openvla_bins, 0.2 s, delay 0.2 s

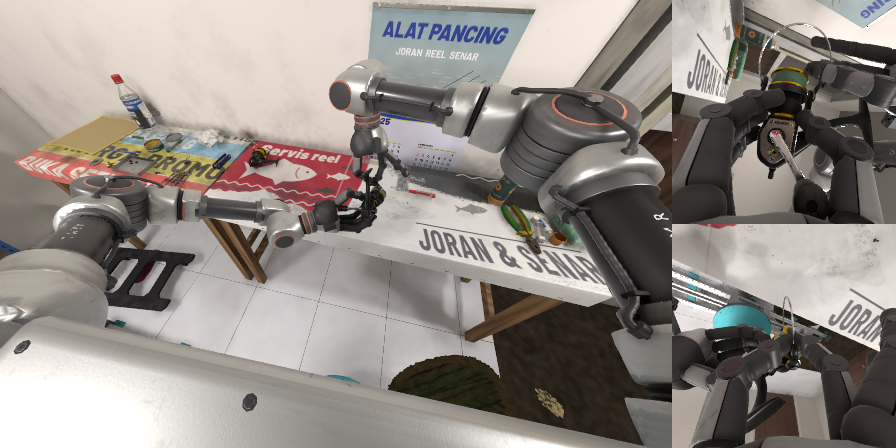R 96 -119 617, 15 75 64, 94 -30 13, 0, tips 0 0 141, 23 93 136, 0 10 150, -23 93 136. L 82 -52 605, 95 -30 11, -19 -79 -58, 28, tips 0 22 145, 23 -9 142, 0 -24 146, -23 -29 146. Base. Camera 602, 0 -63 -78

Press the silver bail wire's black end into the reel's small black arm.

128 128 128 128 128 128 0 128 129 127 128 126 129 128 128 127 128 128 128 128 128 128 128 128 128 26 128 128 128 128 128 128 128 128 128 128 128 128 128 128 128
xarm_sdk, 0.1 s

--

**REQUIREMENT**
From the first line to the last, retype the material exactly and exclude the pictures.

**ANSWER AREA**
openvla_bins, 0.2 s, delay 0.2 s

R 96 -119 617, 15 75 64, 94 -30 13, 0, tips 0 0 141, 23 93 136, 0 10 150, -23 93 136. L 82 -52 605, 95 -30 11, -19 -79 -58, 28, tips 0 22 145, 23 -9 142, 0 -24 146, -23 -29 146. Base. Camera 602, 0 -63 -78

Press the silver bail wire's black end into the reel's small black arm.

128 128 128 128 128 128 0 128 129 127 128 126 129 128 128 127 128 128 128 128 128 128 128 128 128 26 128 128 128 128 128 128 128 128 128 128 128 128 128 128 128
xarm_sdk, 0.1 s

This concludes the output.